I told Lucy that from age 12 through high school, I was often a guest of the Olmsted family in their small but comfortable year-round cabin in Speculator, New York, which Carol's father, Tink, had built. It had a wood stove; Tink chopped the wood. My stays were always in the winter, since my summers were spent at home on Lake Ontario and in YWCA camp.

Lucy described her path in life as an artist, an art teacher in Boston public schools, a former Peace Corps volunteer teacher in Africa, an administrator at MIT and now a member of a memoir writing group for retirees at MIT.

I was surprised and pleased to receive this reconnection. It turns out there is one more. One of Lucy's good friends is former Patriot Ledger reporter and feature writer Lane Lambert, who retired several years ago, and it was fun to hear of his new ventures as a writer.

When we find a way to connect people past and present, we revive memories that are still important years later.

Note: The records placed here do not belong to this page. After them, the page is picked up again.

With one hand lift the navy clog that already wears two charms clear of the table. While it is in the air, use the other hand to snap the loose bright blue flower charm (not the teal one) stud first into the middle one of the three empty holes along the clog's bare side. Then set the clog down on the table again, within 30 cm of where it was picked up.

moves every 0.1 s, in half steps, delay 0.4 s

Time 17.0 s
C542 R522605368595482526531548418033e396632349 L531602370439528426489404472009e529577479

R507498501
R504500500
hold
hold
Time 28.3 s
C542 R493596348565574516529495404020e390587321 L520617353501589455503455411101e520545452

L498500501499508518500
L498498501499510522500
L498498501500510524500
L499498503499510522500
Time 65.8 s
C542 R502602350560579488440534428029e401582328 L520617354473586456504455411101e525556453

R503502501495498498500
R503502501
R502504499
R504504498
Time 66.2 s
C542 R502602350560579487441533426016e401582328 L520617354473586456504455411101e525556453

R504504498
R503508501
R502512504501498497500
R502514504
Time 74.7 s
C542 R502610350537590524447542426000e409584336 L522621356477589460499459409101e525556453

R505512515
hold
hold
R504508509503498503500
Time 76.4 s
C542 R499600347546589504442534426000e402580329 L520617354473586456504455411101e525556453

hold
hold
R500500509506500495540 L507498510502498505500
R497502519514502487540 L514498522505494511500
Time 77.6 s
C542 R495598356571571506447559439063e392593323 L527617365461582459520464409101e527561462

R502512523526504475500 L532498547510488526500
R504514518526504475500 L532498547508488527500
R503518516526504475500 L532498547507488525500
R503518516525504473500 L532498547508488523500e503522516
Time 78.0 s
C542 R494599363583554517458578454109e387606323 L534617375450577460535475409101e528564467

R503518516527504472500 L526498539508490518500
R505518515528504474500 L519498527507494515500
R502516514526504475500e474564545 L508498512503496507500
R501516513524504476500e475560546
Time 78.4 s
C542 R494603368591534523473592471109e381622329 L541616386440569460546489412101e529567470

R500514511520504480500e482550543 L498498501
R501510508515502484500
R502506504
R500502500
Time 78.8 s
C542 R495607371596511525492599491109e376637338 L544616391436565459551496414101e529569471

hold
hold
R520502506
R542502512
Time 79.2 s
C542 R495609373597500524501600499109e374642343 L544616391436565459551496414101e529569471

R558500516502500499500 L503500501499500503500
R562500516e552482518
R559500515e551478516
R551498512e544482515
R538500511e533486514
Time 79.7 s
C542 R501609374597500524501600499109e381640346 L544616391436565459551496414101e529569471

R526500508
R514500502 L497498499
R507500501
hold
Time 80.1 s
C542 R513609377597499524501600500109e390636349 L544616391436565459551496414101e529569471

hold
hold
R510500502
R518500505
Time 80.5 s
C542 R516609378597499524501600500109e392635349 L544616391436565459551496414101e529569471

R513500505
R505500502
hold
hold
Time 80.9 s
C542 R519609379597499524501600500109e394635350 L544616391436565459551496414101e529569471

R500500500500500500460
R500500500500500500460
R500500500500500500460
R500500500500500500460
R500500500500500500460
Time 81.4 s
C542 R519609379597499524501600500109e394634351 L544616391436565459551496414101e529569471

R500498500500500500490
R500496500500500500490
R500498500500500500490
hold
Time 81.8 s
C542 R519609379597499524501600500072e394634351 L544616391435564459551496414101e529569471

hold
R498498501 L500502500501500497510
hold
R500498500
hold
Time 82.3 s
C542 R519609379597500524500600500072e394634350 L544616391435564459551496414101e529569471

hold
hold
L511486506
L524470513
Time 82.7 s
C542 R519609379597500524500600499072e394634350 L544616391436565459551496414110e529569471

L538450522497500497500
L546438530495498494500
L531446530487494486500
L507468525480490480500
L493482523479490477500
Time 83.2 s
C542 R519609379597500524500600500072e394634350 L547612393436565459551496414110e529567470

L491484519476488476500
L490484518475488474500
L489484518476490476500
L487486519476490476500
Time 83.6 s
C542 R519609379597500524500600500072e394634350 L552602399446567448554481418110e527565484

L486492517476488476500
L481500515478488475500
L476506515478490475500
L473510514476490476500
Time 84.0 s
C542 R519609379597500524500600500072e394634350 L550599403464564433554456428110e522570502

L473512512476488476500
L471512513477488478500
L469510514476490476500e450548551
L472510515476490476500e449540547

They remind us of where we came from and those who helped support and form us.

Thank you, Carol, and thank you, Lucy.

What's in a name?

A recent column about my tripping and falling in the woods brought this unusual response.

"Sue, I happened upon your article because I'm an old hiker/backpacker suffering from balance issues. I was struck by your last name. There aren't very many of us. My roots are in Iowa."  – Bill Scheible, Portland, Oregon

Bill and I had fun exchanging information about various relatives, Midwest clues and decided we probably are connected somewhere. Bill is about my age. You never know!